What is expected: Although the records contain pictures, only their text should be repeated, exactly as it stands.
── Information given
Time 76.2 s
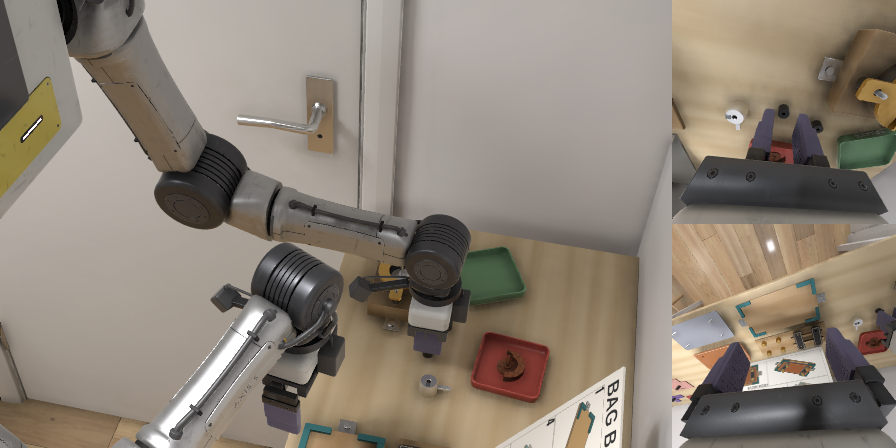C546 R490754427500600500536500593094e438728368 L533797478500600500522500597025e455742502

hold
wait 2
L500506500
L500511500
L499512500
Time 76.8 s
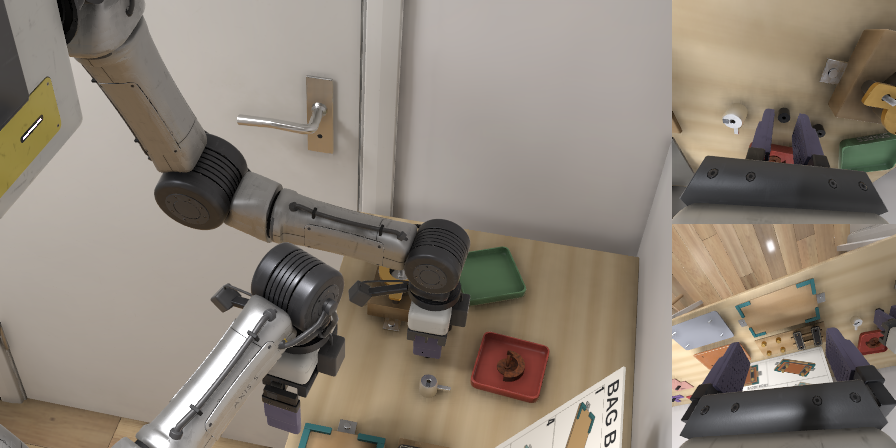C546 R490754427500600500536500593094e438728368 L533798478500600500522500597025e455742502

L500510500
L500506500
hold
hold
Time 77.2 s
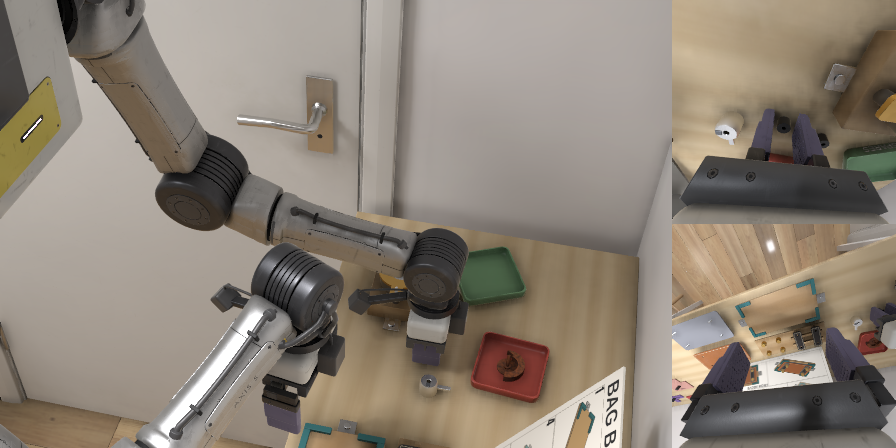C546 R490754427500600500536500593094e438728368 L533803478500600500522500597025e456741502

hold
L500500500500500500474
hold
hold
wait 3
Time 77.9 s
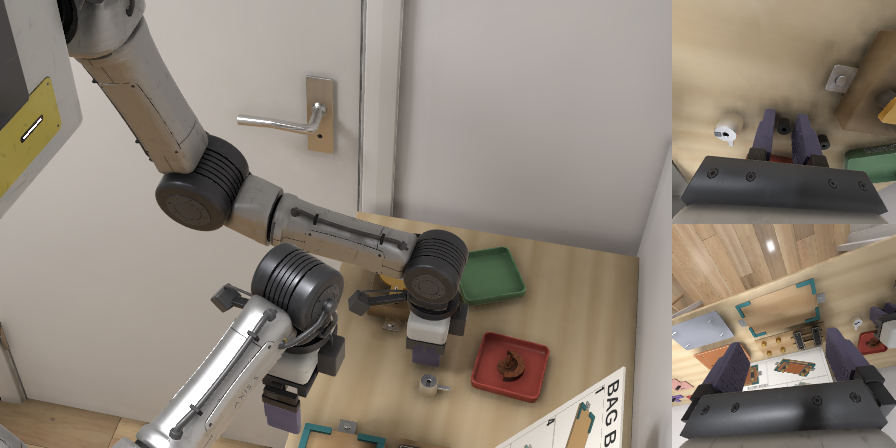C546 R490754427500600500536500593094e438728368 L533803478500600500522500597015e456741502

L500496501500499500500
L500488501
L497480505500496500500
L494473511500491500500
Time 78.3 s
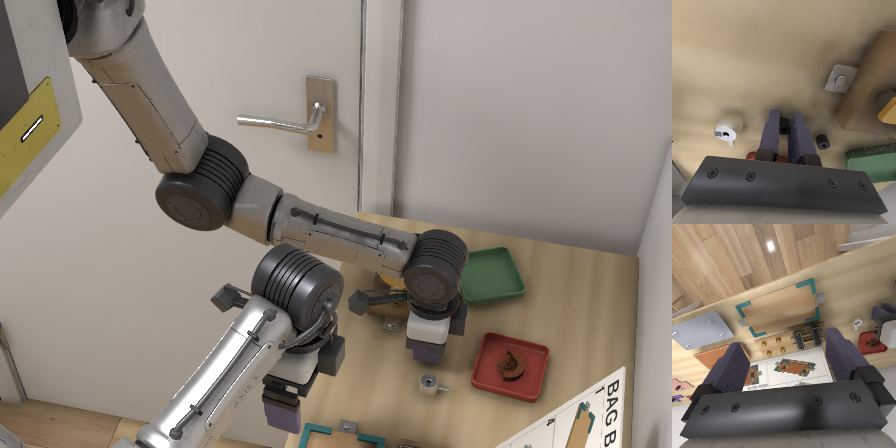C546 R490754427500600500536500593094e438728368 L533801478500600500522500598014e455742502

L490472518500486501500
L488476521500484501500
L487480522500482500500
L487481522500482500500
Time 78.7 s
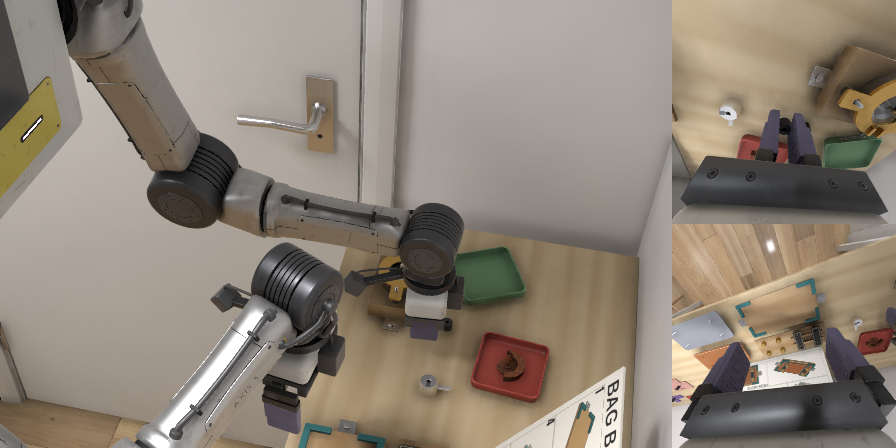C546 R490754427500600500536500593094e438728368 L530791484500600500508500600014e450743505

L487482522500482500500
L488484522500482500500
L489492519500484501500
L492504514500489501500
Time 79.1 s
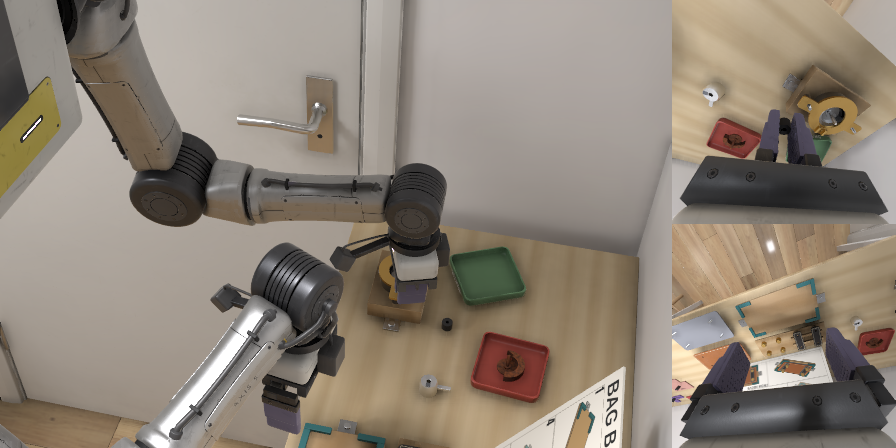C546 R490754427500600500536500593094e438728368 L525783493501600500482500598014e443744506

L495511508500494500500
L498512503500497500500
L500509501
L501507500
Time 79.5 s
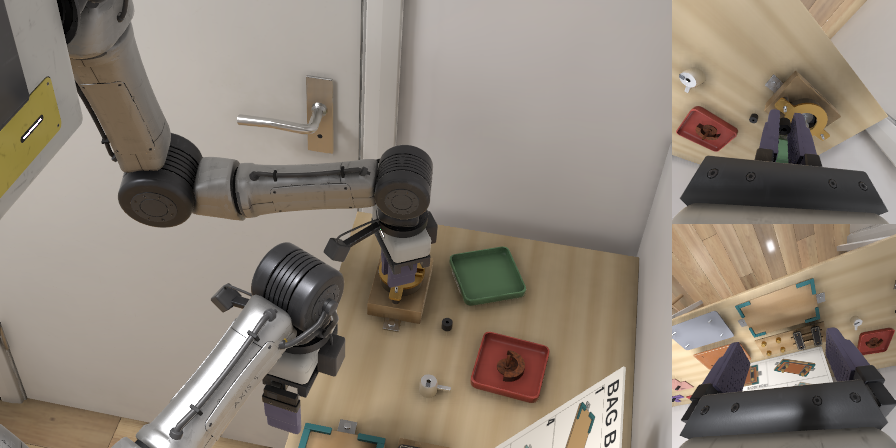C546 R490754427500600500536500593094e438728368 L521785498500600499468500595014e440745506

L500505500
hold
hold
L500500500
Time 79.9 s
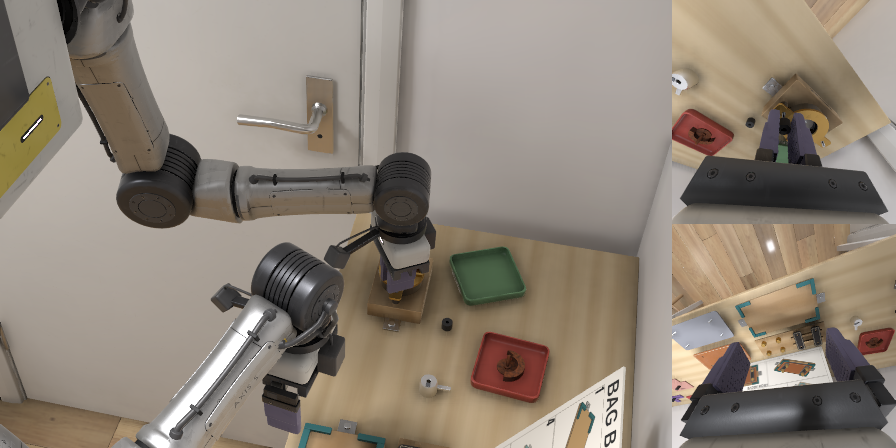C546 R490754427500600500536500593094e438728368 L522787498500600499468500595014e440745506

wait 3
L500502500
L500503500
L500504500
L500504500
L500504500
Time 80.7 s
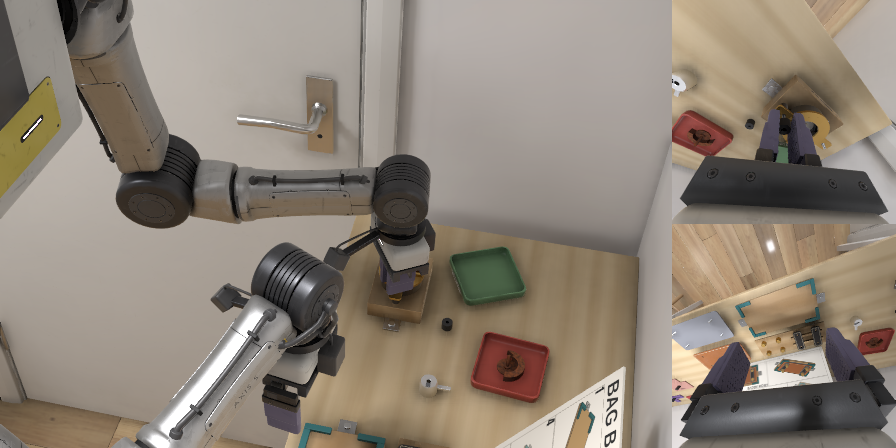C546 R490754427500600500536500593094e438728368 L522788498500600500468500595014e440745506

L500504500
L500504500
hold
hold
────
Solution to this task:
Time 76.2 s
C546 R490754427500600500536500593094e438728368 L533797478500600500522500597025e455742502

hold
wait 2
L500506500
L500511500
L499512500
Time 76.8 s
C546 R490754427500600500536500593094e438728368 L533798478500600500522500597025e455742502

L500510500
L500506500
hold
hold
Time 77.2 s
C546 R490754427500600500536500593094e438728368 L533803478500600500522500597025e456741502

hold
L500500500500500500474
hold
hold
wait 3
Time 77.9 s
C546 R490754427500600500536500593094e438728368 L533803478500600500522500597015e456741502

L500496501500499500500
L500488501
L497480505500496500500
L494473511500491500500
Time 78.3 s
C546 R490754427500600500536500593094e438728368 L533801478500600500522500598014e455742502

L490472518500486501500
L488476521500484501500
L487480522500482500500
L487481522500482500500
Time 78.7 s
C546 R490754427500600500536500593094e438728368 L530791484500600500508500600014e450743505

L487482522500482500500
L488484522500482500500
L489492519500484501500
L492504514500489501500
Time 79.1 s
C546 R490754427500600500536500593094e438728368 L525783493501600500482500598014e443744506

L495511508500494500500
L498512503500497500500
L500509501
L501507500
Time 79.5 s
C546 R490754427500600500536500593094e438728368 L521785498500600499468500595014e440745506

L500505500
hold
hold
L500500500
Time 79.9 s
C546 R490754427500600500536500593094e438728368 L522787498500600499468500595014e440745506

wait 3
L500502500
L500503500
L500504500
L500504500
L500504500
Time 80.7 s
C546 R490754427500600500536500593094e438728368 L522788498500600500468500595014e440745506

L500504500
L500504500
hold
hold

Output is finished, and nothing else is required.